The plant has been manufacturing and reconditioning rolling-mill components for customers for decades.

Service Guide was founded in the mid-1960s in Cortland as a repair, welding and machine company. It acquired the Dietz Road facility in about 2000 from American Welding, said Steve Bedard, general manager of the Warren and Cortland plants.

Three years later, Siemens acquired Service Guide and rolled it into its metals technology group. Mitsubishi Heavy Metals partnered with Siemens in 2015 in a joint venture for the metals business, calling it Primetals Technologies. The arrangement lasted five years before Mitsubishi bought out Siemens, leaving Primetals Technologies fully owned by Mitsubishi Heavy Industries.

Talks to move the Morgoil line to Warren started in 2015. The decision was confirmed in 2017, Bedard said.

To make room for the new line and manufacturing equipment, space needed made. That meant, Bedard said, opening the rear of the building and moving production bays. It also meant moving equipment from Massachusetts to Warren.

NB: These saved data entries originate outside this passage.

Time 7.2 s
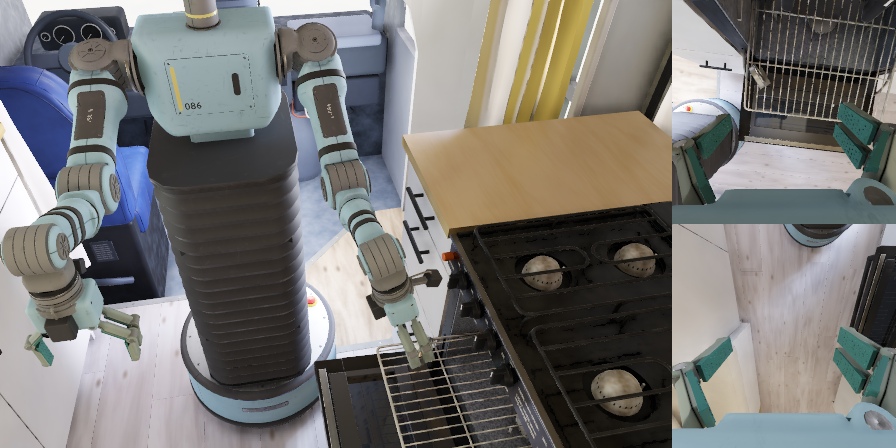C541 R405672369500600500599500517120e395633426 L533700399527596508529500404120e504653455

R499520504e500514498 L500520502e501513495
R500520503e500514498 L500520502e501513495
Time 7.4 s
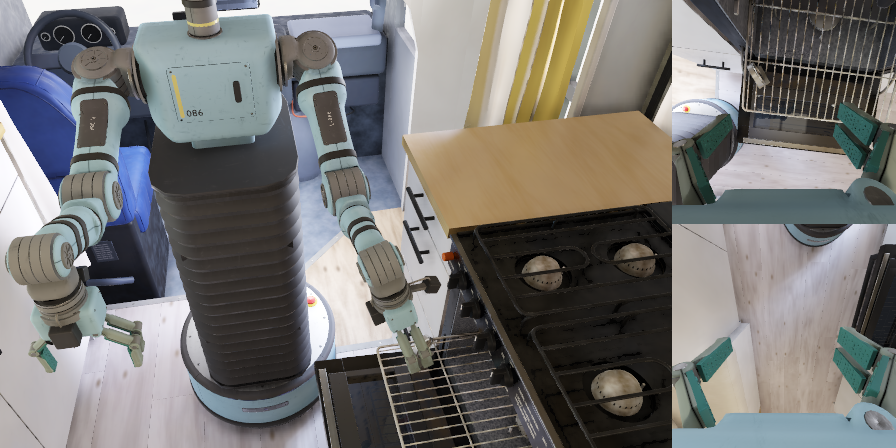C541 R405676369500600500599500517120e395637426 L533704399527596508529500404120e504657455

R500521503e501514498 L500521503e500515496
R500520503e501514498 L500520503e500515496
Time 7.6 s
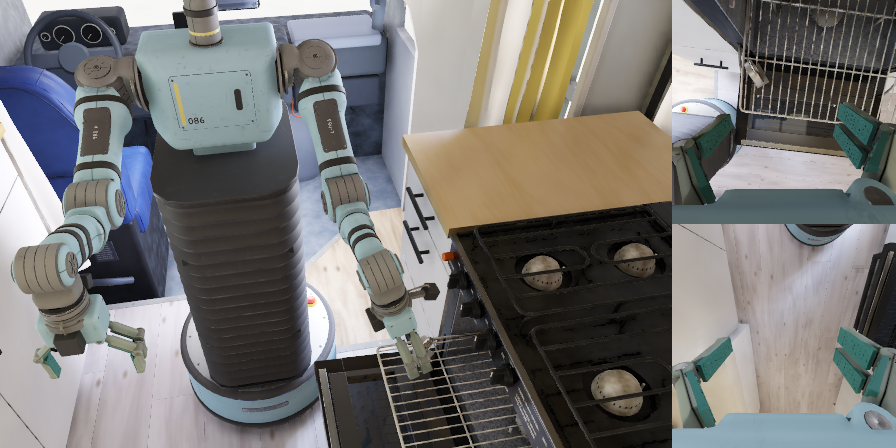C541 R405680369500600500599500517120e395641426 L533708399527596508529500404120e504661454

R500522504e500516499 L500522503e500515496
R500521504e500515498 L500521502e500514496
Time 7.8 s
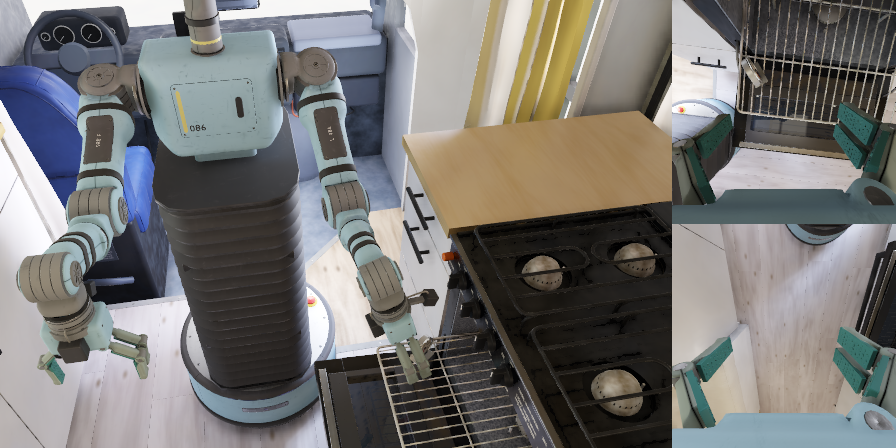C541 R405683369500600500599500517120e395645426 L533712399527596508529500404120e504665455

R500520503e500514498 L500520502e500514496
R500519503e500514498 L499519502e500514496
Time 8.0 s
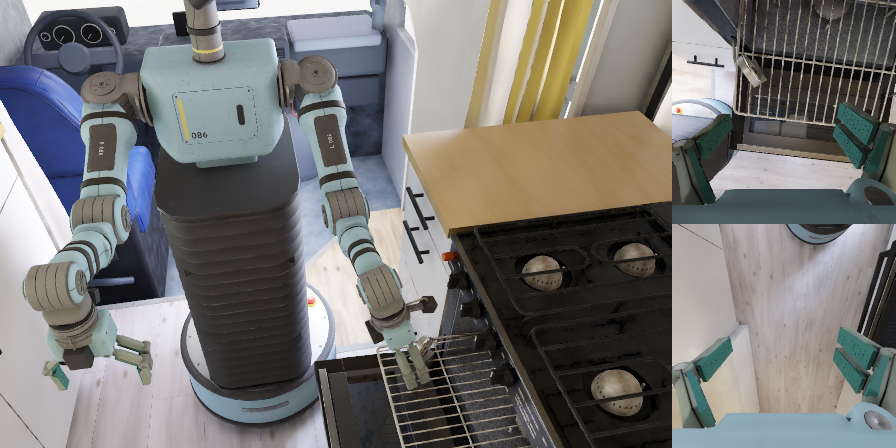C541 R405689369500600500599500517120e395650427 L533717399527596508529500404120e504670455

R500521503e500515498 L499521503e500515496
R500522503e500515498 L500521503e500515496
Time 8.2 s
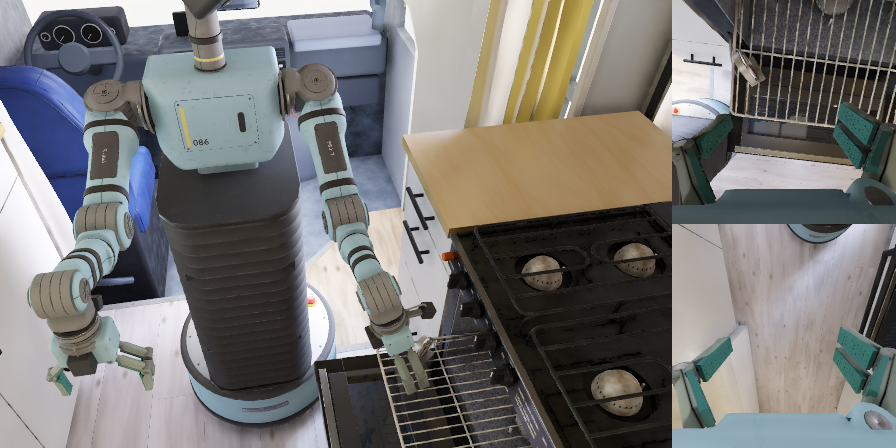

What essentially happened was warehouse space was made into “operational, functional space” with roof, wall, lighting and floor upgrades. Heat also was added.

Part of the facility is dedicated to manufacturing new Morgoil bearings. The operation also includes bearing reclamation services.

The bearings were developed in the 1930s.

“The principle of the bearing is it slides in an oil film and the oil has a much higher compressibility module than steel, so basically … this bearing at the same size has a much higher capacity than a roller bearing,” Royo said.

“A roller bearing would have to be much, much bigger to carry the same (or) similar loads, making the complete hot strip mill much bigger, much more expensive,” Royo said.